Prioritize Mobile Money Projects

Executives in financial services organizations that stay close to their customers and seek to build up the mobile capabilities of their back office operations will find themselves facing a plethora of potential projects. Pcubed advises prioritizing projects in the same way all projects are ranked -- through a methodical process of business case valuation and alignment with business strategy.

Some projects -- those related to compliance -- will be must-do's. Government in many parts of the world has been slow to set up regulation of mobile money operators, leaving it primarily to telecommunications operators to monitor mobile activities. But that's bound to change, as headlines such as those generated by the bitcoin debacle capture legislators' attention. Where government sets its gaze, regulation in some form is sure to follow. Here's where mature organizations can exploit their legacy. They know how to engage with regulatory bodies to address oversight measures.

Other projects -- tied to innovations -- need to remain focused on delivering a collection of essential services that cater to consumer and commercial customer demand for anywhere-anytime banking. 

With either type, because so much is in flux regarding mobile money, review of projects will need to be amplified to weed out those that could suddenly turn overnight from potential hits to near-misses.

The Urgent Need to Move Quickly

Entrenched financial services organizations are rapidly losing their traction among Gen Y, the digital native generation born between 1980 and 2000. A recent survey by Capgemini found that retail banking customers reported fewer positive customer experiences for the first time in three years. That puts banks at risk of losing both customers and profitability. Researchers found that customers with positive experiences are three times more likely to stay with their bank than customers with negative experiences. The former group is also three to five times more likely to refer others and to purchase other products from their banks.

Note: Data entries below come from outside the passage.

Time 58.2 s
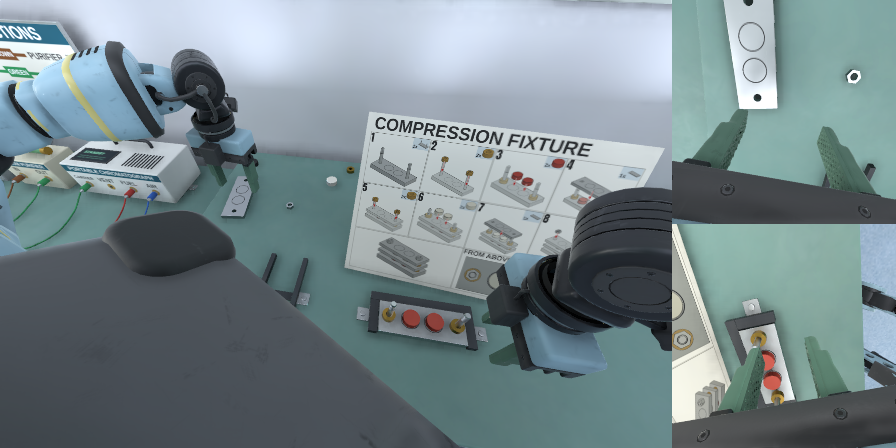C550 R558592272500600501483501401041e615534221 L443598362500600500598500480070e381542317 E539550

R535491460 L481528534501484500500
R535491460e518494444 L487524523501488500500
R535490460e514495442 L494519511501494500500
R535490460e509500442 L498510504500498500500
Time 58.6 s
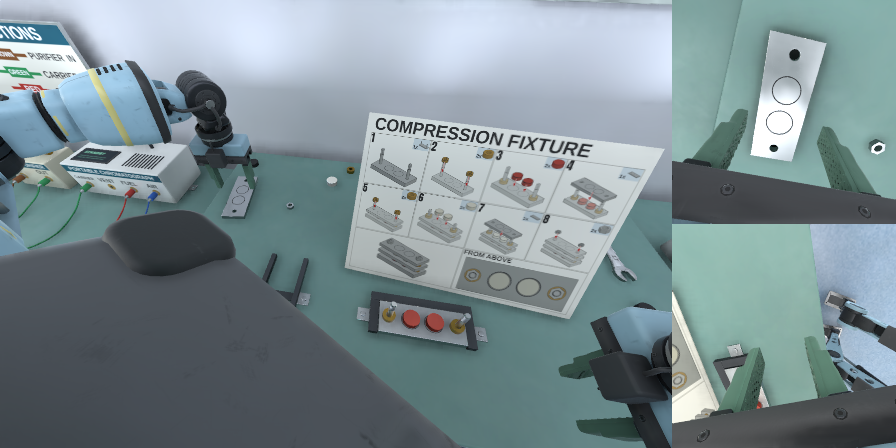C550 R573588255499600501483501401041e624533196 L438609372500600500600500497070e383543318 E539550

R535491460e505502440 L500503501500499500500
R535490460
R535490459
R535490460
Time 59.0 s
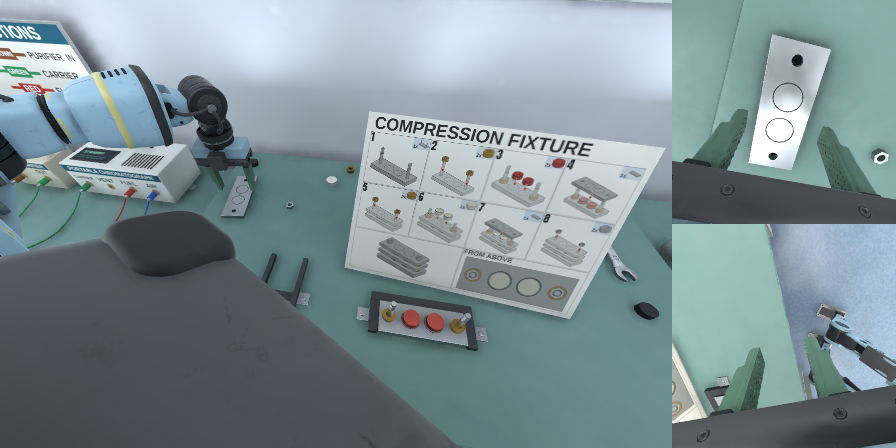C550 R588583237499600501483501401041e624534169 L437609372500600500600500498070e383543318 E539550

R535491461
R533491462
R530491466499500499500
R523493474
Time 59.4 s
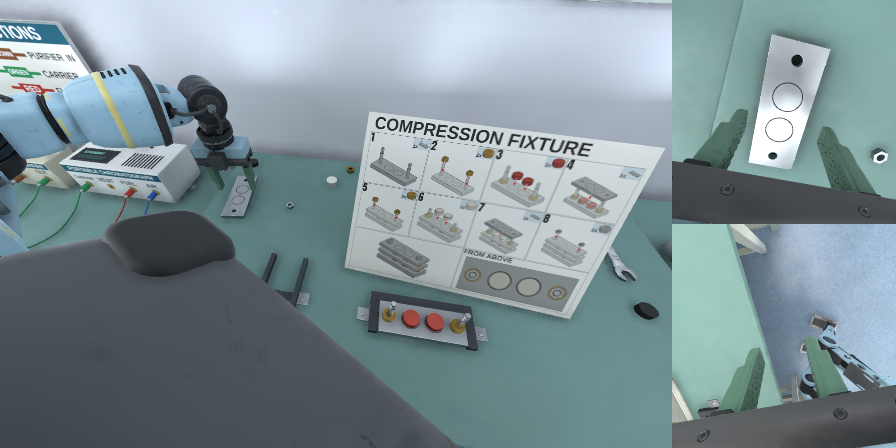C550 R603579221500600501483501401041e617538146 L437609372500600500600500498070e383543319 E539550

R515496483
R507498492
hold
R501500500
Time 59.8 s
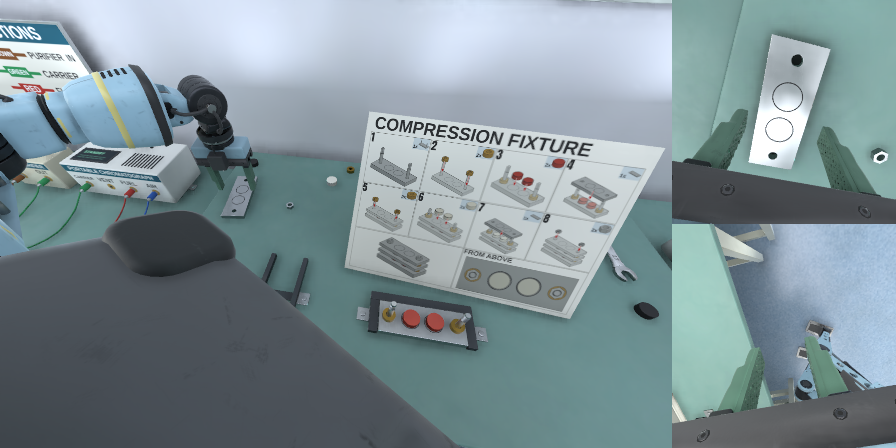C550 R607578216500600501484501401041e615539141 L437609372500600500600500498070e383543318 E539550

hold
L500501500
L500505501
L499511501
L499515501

As the report states, Gen Y's expectations of how banks should serve customers, particularly via digital platforms, are significantly higher than those of the general population due to their prolific and sophisticated use of technology. The expectation is that the influence of "Gen Yers" will only grow.

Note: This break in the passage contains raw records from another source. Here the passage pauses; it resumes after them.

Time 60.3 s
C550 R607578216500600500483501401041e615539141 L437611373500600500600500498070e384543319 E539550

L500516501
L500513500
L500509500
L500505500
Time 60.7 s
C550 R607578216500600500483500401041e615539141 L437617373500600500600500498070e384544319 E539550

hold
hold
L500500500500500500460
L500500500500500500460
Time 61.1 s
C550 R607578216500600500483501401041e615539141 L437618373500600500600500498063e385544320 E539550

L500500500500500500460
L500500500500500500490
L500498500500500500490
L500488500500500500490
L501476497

BBVA's González expresses the urgency of the work ahead. As the importance of systems that are 30, 40 or 50 years old dissipates with the arrival of their digital replacements, the financial institutions themselves will undergo a transformation of technology and corporate culture. "This is a matter of survival," he writes. "Banks are losing their monopoly on banking. It is up to each one to rise to the challenge of offering the information services (banking or otherwise) that people need."